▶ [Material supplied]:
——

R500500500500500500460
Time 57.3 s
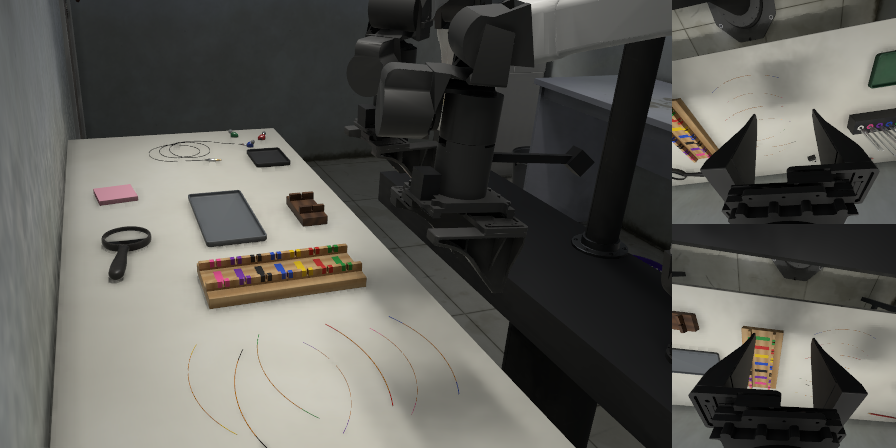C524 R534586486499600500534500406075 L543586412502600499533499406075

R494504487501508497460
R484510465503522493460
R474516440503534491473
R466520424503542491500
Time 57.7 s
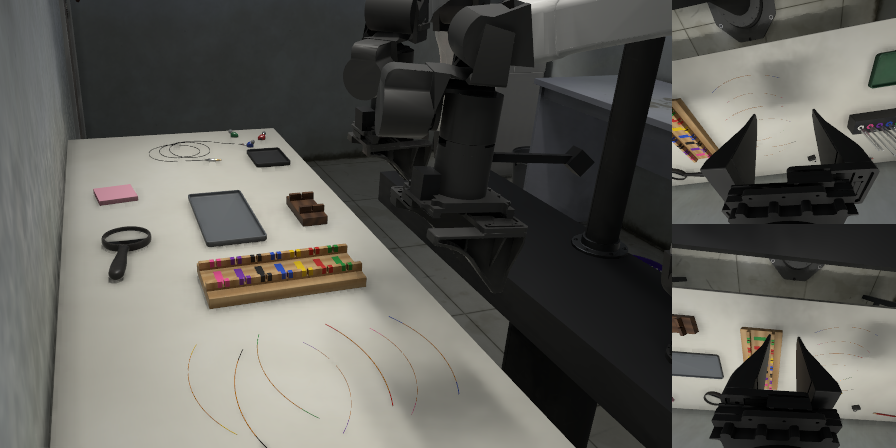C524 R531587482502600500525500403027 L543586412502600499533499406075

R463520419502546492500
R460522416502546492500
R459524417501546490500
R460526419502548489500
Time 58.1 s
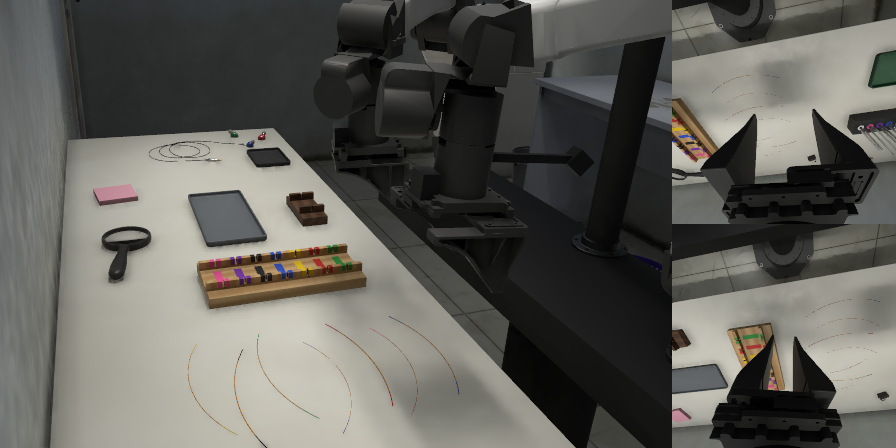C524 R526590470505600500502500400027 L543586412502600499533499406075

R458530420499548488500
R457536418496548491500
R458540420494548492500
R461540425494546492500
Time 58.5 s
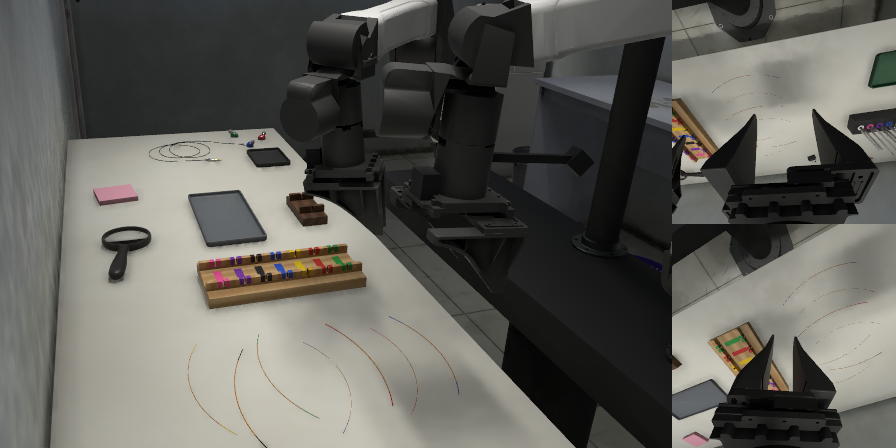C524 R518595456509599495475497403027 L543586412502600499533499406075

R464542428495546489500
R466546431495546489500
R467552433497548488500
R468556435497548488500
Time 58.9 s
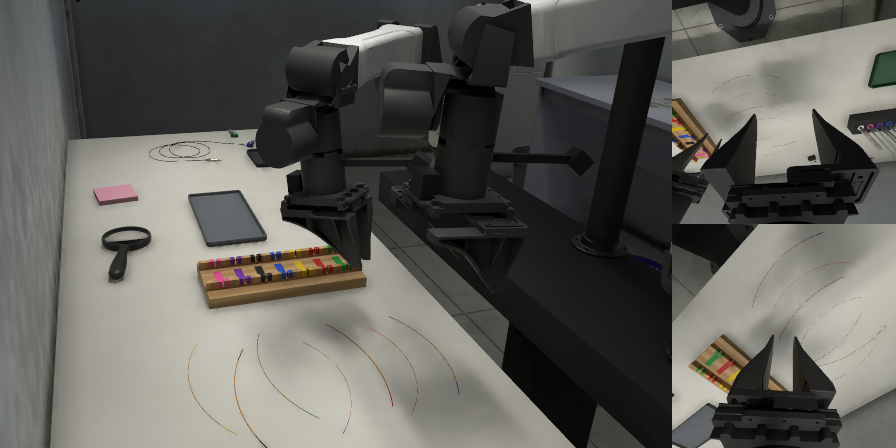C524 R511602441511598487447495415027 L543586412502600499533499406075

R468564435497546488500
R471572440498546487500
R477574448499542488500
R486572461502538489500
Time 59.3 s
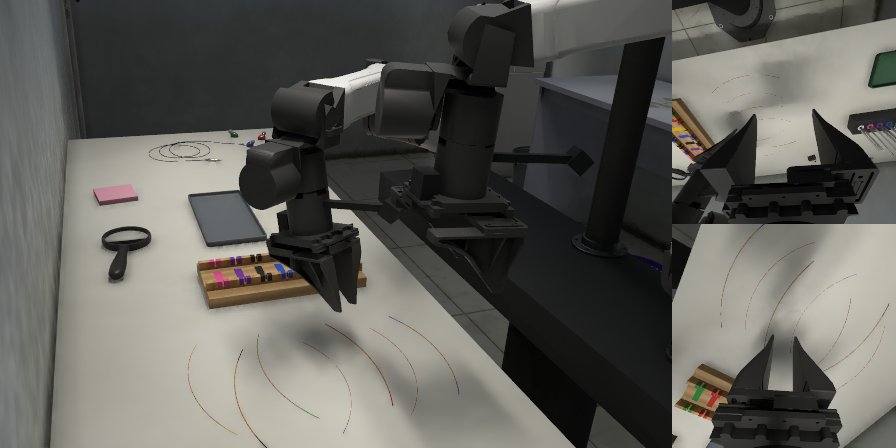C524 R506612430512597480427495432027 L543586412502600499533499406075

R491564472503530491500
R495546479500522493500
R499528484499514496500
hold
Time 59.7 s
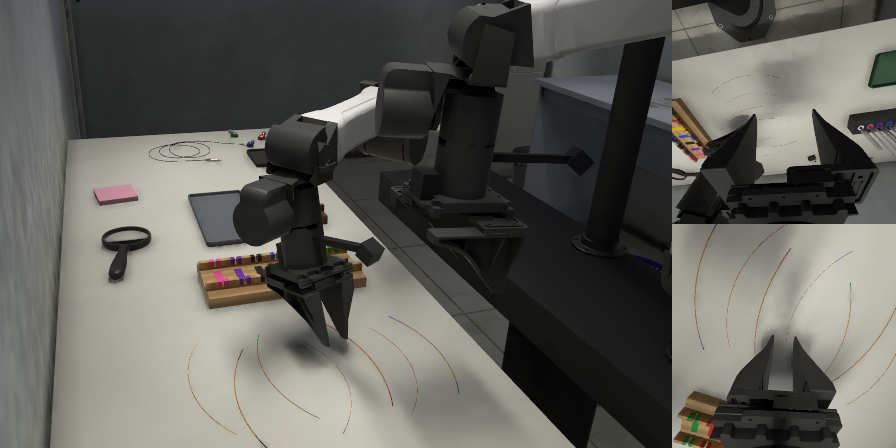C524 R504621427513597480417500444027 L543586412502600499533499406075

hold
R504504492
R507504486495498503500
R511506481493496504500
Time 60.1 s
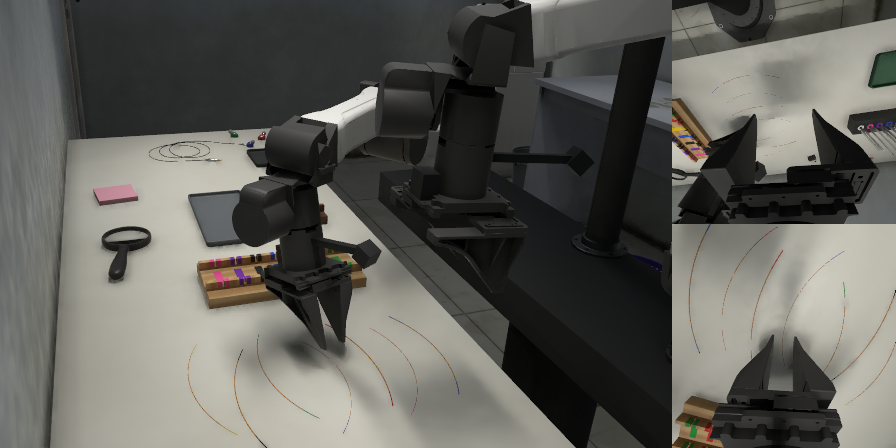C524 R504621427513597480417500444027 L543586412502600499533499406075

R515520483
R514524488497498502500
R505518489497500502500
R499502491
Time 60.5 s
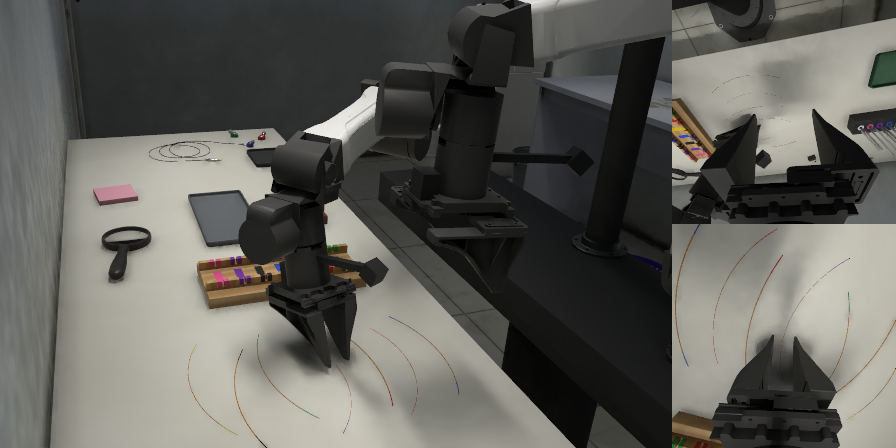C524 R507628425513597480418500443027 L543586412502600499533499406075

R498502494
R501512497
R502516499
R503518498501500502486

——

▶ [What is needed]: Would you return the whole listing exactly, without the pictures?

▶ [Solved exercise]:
R500500500500500500460
Time 57.3 s
C524 R534586486499600500534500406075 L543586412502600499533499406075

R494504487501508497460
R484510465503522493460
R474516440503534491473
R466520424503542491500
Time 57.7 s
C524 R531587482502600500525500403027 L543586412502600499533499406075

R463520419502546492500
R460522416502546492500
R459524417501546490500
R460526419502548489500
Time 58.1 s
C524 R526590470505600500502500400027 L543586412502600499533499406075

R458530420499548488500
R457536418496548491500
R458540420494548492500
R461540425494546492500
Time 58.5 s
C524 R518595456509599495475497403027 L543586412502600499533499406075

R464542428495546489500
R466546431495546489500
R467552433497548488500
R468556435497548488500
Time 58.9 s
C524 R511602441511598487447495415027 L543586412502600499533499406075

R468564435497546488500
R471572440498546487500
R477574448499542488500
R486572461502538489500
Time 59.3 s
C524 R506612430512597480427495432027 L543586412502600499533499406075

R491564472503530491500
R495546479500522493500
R499528484499514496500
hold
Time 59.7 s
C524 R504621427513597480417500444027 L543586412502600499533499406075

hold
R504504492
R507504486495498503500
R511506481493496504500
Time 60.1 s
C524 R504621427513597480417500444027 L543586412502600499533499406075

R515520483
R514524488497498502500
R505518489497500502500
R499502491
Time 60.5 s
C524 R507628425513597480418500443027 L543586412502600499533499406075

R498502494
R501512497
R502516499
R503518498501500502486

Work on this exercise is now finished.